Не/много магии - Александра Давыдова 11 стр.


- Они мои! Не отдам! Они мои! Навсегда!!! МОИ!!!

Жена, конечно, не поверила в причину царапин. По ее словам, Дмитрий поругался с любовницей, и та ему достойным образом отомстила. Она мгновенно связала свою версию с поздними возвращениями мужа, устроила истерику, заявила, что сама когда-нибудь выцарапает ему глаза, надавала пощечин и отправилась рыдать в подушку. Дмитрий поплелся следом, нехотя, ненавидя себя за малодушие, и принялся утешать ее, и говорить, что любит, и что никого у него нет, и быть не может.

Ночью, в постели, она все равно демонстративно отвернулась, отгородилась невидимой стеной, и он оказался в благословенной тишине. Утром все начнется снова - слезы, крики, обвинения, слышные даже на лестничной клетке. Казалось, ей было необходимо спускать пар, избыточное давление разума, и Дмитрий часто жалел, что нельзя воткнуть ей в голову крантик, как в просмотренном давным-давно мультфильме.
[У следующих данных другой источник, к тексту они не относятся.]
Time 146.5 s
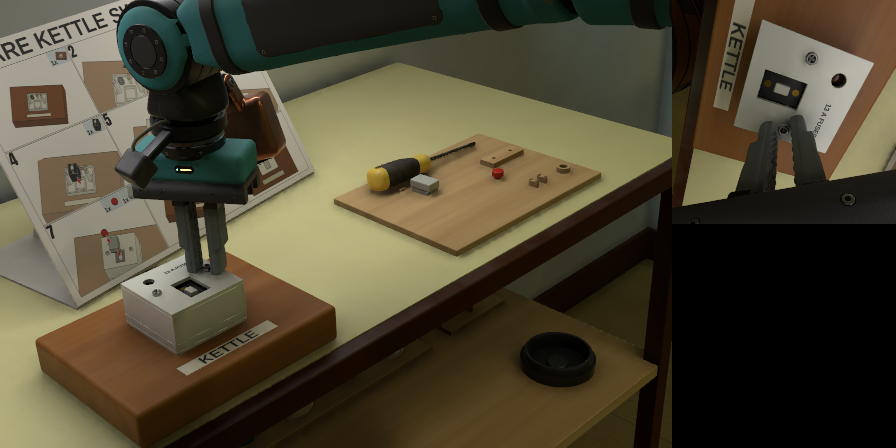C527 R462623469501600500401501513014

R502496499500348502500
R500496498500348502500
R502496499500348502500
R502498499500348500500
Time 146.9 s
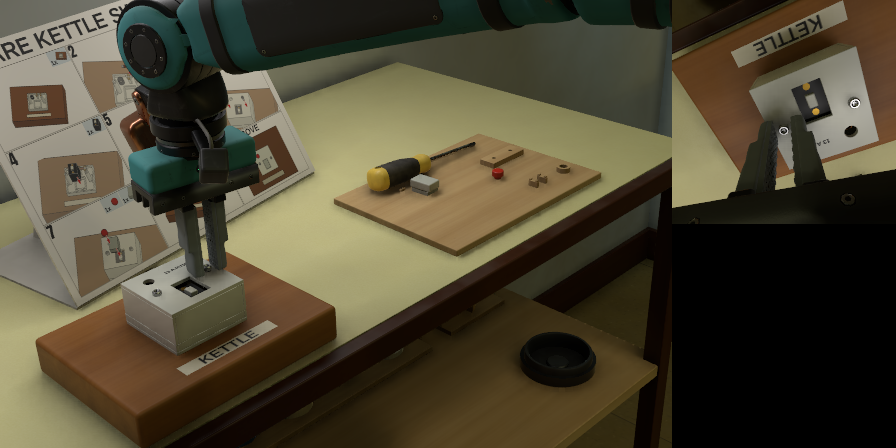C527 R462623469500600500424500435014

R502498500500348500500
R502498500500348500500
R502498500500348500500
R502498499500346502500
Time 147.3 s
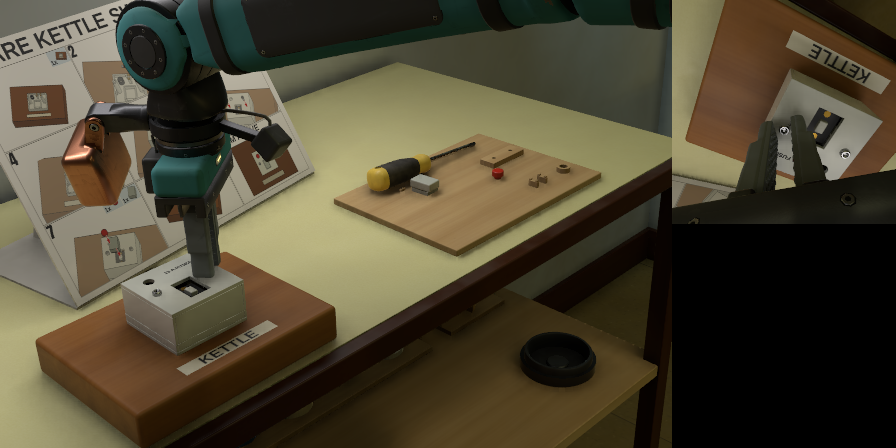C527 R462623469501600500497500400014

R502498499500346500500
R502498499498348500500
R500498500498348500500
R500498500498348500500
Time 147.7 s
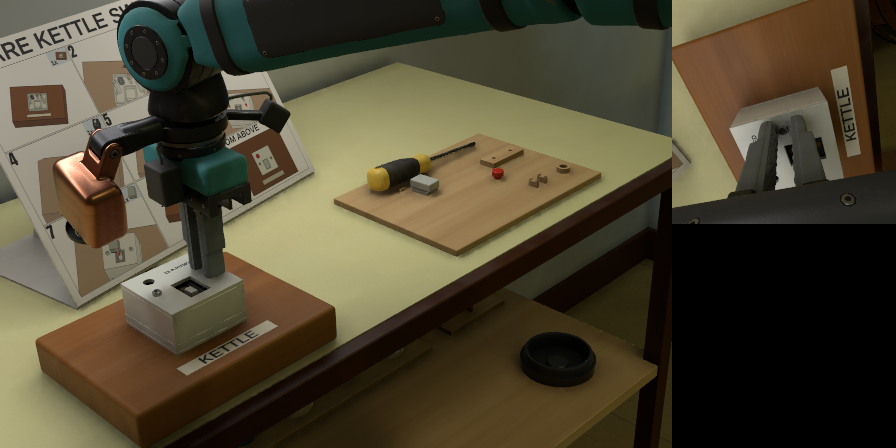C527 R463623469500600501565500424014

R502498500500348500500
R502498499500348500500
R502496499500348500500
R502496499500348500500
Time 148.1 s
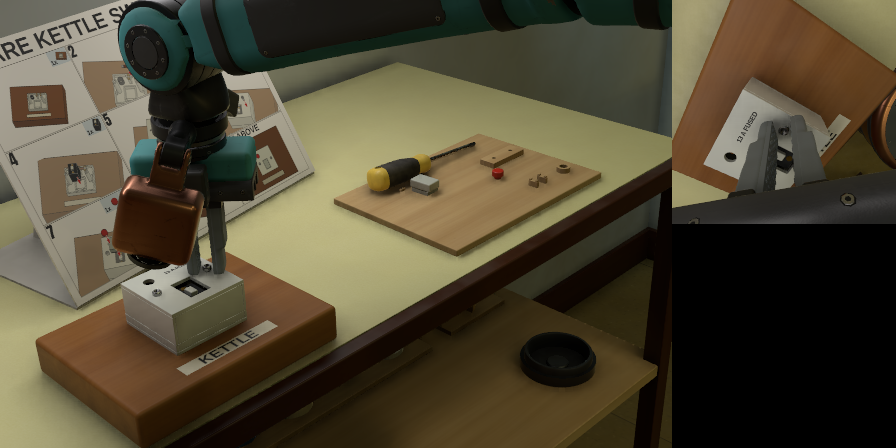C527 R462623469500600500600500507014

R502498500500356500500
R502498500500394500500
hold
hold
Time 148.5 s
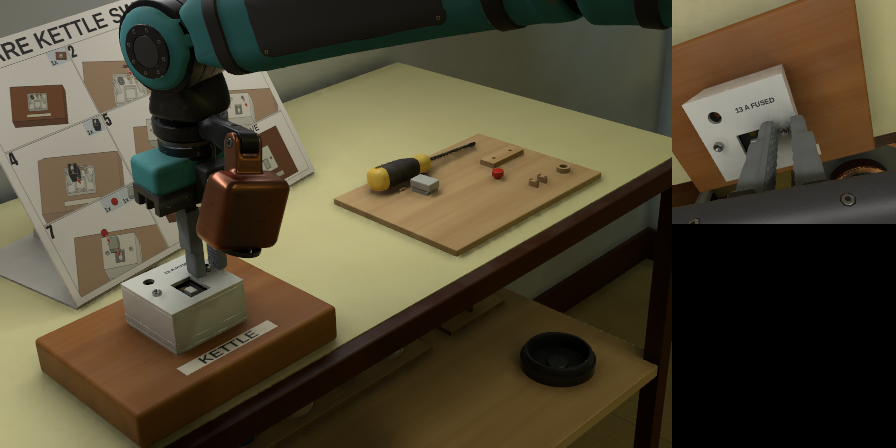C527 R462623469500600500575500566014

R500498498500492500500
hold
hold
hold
Воткнуть крантик. Ха! Было бы неплохо.

Сон бродил где-то далеко.

Самое странное, что одиночество не так уж прельщало его. Бывало, жена уезжала в командировки - по возвращению устанавливая режим жесточайшей паранойи, неизменно заканчивающийся скандалом - но в пустой квартире ему было так же неуютно, как и с женой. Он топтался по комнатам, лениво шарил в интернете, но большей частью просто спал.

Ему была нужна компания, но тихая. Как сейчас, за невидимой стеной.

Как бишь там называлось это вещество?

Мысли Дмитрия сами собой вернулись к прошедшему дню. Такие разные случаи. Такие одинаковые преступления. Хотя почему разные? Все эти люди боялись потерять кого-то. Боялись так сильно, что им оказалось проще зачеркнуть чужую жизнь, чем справиться со страхом.

Простой эгоизм.

Хотя… Разве человек в метро - эгоист?

Проплывали в тумане мысленного взора лица. Повязку с окровавленными пятнами глазниц сменила чистая, наивная детская рожица, которая, в свою очередь, расплылась и превратилась в испуганное лицо девушки со спутанными волосами.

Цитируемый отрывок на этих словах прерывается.